Algeria: the tandem government-army in a long term status quo

Algeria: the tandem government-army

The delicate health condition of the Algerian president Abdelaziz Bouteflika has led to multiple speculations about his succession and its effects in the country. Since suffering a stroke in 2013, names such as the Prime Minister Abdelmalek Sellal, the president of the Rassemblement National Démocratique (RND) Ahmed Ouyahia or the General Abdelghani Hamel, among others, have been considered possible candidates to the presidency. But in the Algerian idiosyncrasy the “who” is not as relevant as it seems. The country is strongly dependent on the military as a protector of the elite’s interest. Although that is justified by the Algerian need of internal and external security, it jeopardizes of the political, economic and social sectors. The core concern then is not “who” but “how” can Algeria move from being an authoritarian regime in the shadow to a recognized democratic state: a priori, an improbable option.

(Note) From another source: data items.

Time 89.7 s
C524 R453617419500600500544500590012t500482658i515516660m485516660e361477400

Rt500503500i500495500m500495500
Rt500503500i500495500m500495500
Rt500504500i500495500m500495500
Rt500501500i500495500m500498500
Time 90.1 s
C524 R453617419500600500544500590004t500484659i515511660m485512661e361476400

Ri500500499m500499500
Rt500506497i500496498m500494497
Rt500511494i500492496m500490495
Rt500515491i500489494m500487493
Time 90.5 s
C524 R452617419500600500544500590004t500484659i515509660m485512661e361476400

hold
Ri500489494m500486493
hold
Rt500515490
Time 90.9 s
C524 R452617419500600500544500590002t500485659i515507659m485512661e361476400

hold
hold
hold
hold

The independent watchdog organization Freedom House does not include Algeria in the category of democracies[1] and the reason lies in the double standard of its institutions. Steven A. Cook, senior fellow at the Council on Foreign Relations, highlights that “the web of formal and informal institutions that provides the framework for the authoritarian political system in Egypt, Algeria and Turkey is obscured behind an entirely set of institutions and structures that conjure democratic policies”[2]. In that sense, on one side there is a government with the capacity to decree democratic reforms and a military political elite which can engage all kind of restrictions in case they become a risk for the political order. On the other, a society sensitized with the Charter for Peace and National Reconciliation speech which prevents them from uprisings in order to avoid another civil war such in 1992.  The tandem government – army is therefore the Algeria’s engine.

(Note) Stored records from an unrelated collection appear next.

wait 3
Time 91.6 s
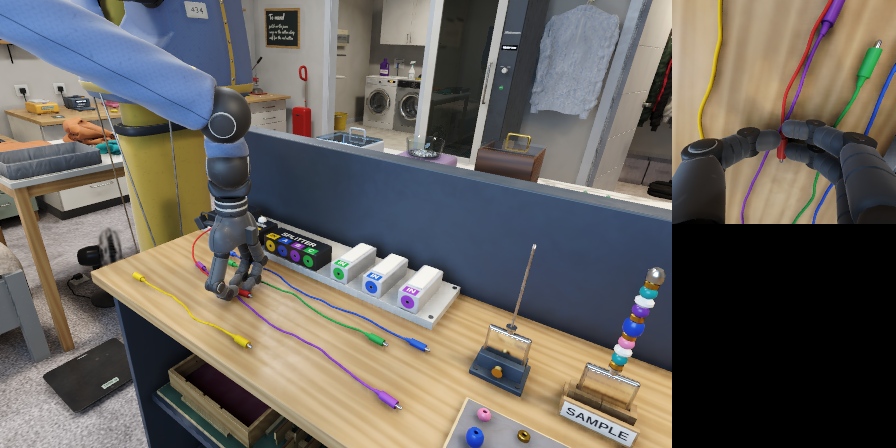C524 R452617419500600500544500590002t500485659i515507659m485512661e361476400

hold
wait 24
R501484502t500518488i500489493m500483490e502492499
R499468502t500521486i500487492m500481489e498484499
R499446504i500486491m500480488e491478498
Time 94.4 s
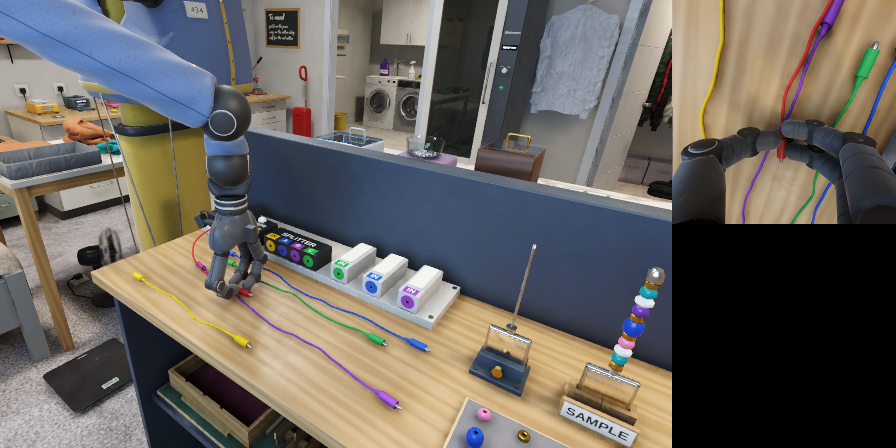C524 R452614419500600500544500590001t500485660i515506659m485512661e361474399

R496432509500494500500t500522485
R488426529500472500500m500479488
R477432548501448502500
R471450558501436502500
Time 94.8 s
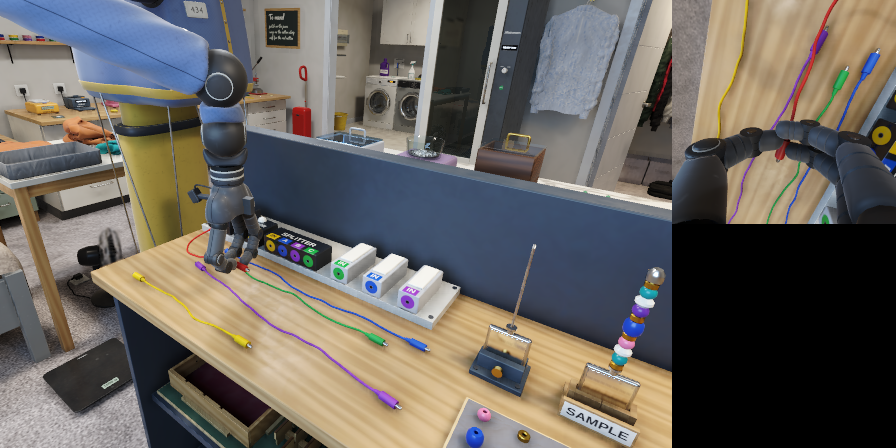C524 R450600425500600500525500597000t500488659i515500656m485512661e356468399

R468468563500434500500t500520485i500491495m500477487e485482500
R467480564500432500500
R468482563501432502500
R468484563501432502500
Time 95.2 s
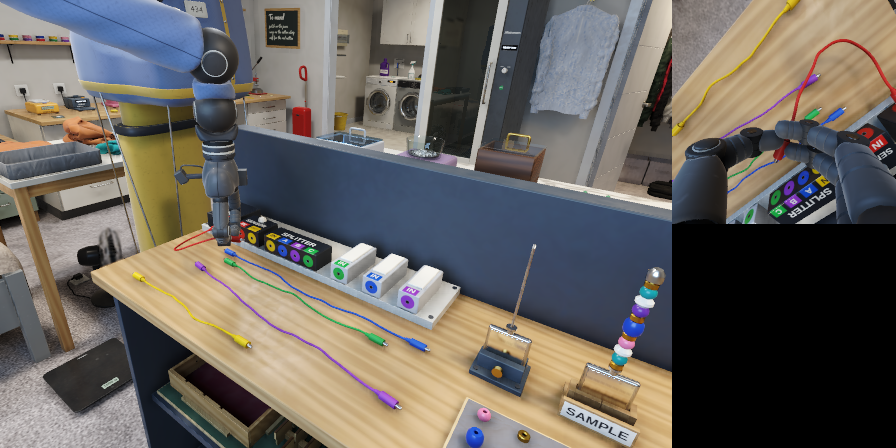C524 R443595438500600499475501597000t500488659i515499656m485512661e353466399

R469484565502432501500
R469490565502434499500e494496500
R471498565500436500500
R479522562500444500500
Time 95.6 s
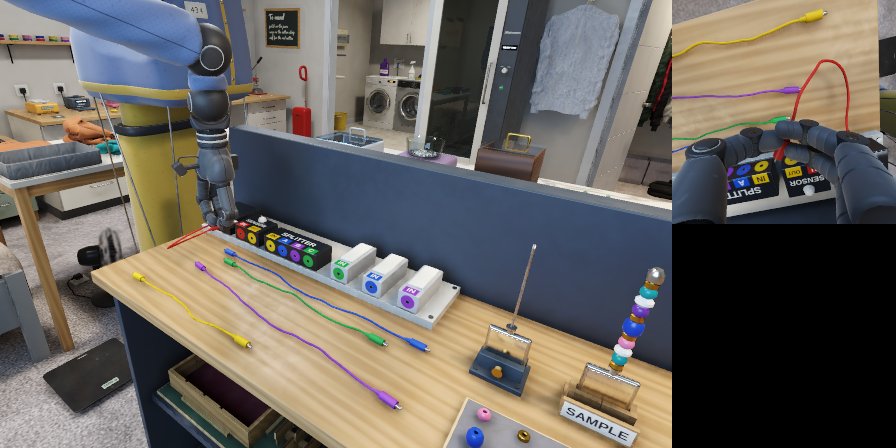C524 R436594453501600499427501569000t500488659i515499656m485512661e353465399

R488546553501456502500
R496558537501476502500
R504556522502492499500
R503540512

Security in Algeria:  empowering the military

Since its independence from France in 1962, the historical circumstances have conditioned the state building of Algeria, relying much more in the military strengthening than in the social project. The elites have taken advantage of it while using the pretext of the security in Algeria as a social justification for the military empowerment, nowadays  rooted in the conflict of interests with Morocco and in the fight against Islamist terrorist.

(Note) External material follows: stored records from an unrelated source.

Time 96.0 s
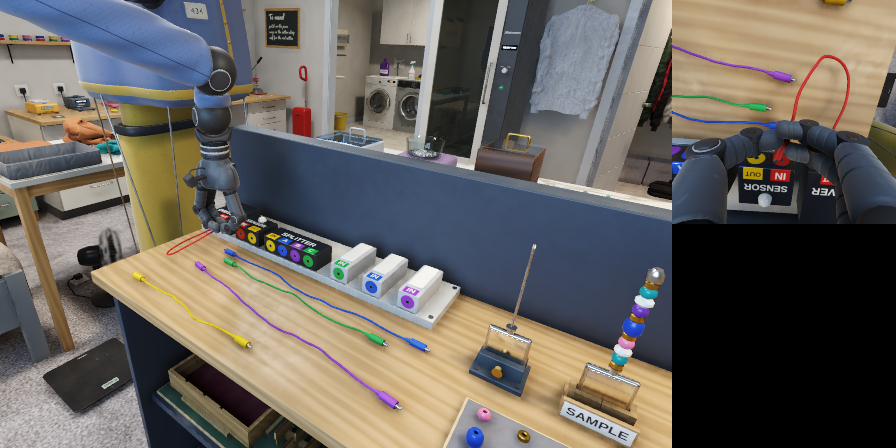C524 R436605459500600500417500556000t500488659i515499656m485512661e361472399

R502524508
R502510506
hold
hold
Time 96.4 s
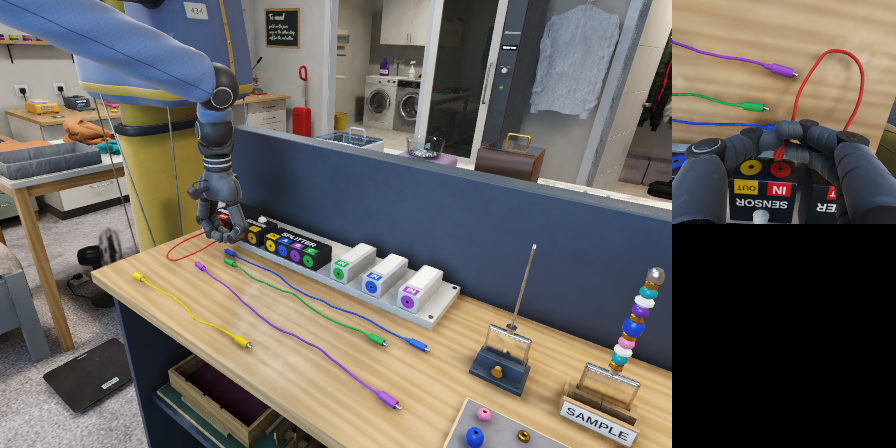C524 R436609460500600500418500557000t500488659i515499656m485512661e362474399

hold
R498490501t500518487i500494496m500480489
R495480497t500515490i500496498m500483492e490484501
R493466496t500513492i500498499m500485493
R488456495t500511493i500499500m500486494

The struggle with Morocco lies in the position each country has regarding the right of freedom in the Western Sahara. Considering that both have not internally been hit by the Arab Spring, the lack of mutual understanding remains the same. Algeria still supports the Polisario Front, which mostly operates in the Algerian city of Tindouf, defends the independence of the Western Sahara and controls the eastern part, while the remaining territory is under control of Morocco. Due to it, the episodes of tension have not ceased: in 2013 Algeria accused Morocco at the African Conference of Solidarity with Sahrawi people of “massive and systematic human rights violations”[3] and in 2017 tried to avoid unsuccessfully the return of Morocco to the Arab League after three decades of its withdrawal. Nowadays the arms race in where both countries are involved, the war against sub-Saharan migrants or the threat that Morocco could expel the Algeria’s protected Sahrawi Arab Democratic Republic from the Arab league could only worsen the situation.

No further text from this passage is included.